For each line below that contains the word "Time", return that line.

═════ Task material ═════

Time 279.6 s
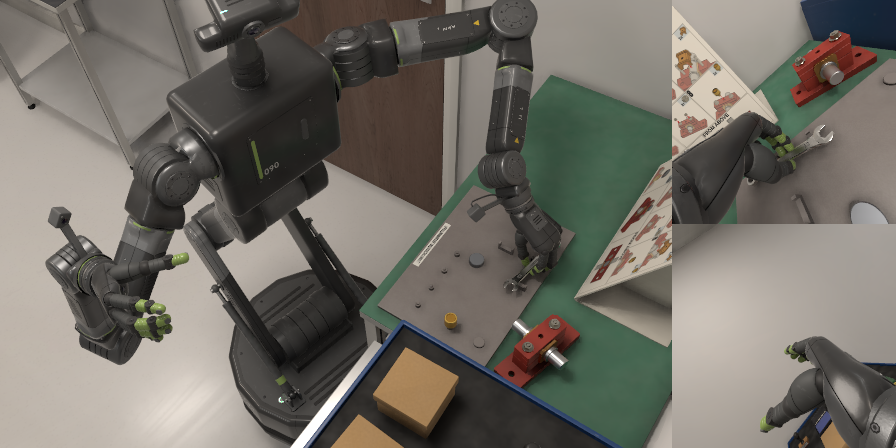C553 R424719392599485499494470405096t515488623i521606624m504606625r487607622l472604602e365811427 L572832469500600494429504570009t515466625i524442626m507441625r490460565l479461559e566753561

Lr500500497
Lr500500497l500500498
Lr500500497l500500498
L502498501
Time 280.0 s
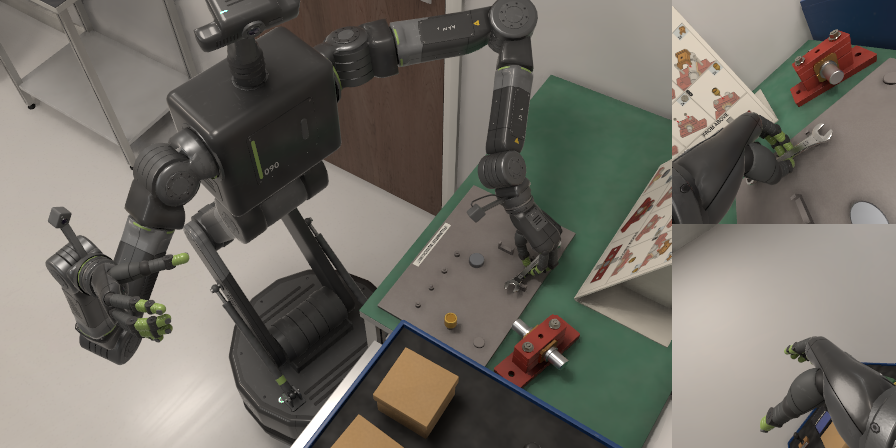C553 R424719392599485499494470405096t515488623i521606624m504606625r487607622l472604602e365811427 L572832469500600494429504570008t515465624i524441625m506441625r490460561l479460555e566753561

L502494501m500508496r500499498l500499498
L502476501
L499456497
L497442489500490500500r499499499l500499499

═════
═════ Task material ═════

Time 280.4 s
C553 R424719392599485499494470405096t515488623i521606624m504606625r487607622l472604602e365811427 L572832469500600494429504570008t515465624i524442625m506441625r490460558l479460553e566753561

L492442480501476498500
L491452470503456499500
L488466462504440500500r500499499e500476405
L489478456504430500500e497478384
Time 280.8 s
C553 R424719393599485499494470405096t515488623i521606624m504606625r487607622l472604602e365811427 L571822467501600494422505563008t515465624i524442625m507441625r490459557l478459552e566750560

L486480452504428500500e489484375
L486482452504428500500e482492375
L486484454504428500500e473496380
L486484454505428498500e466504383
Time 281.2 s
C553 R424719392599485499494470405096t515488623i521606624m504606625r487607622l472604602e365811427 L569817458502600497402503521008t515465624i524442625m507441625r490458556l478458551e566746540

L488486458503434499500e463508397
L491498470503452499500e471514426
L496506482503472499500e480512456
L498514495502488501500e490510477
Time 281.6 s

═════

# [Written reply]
Time 279.6 s
Time 280.0 s
Time 280.4 s
Time 280.8 s
Time 281.2 s
Time 281.6 s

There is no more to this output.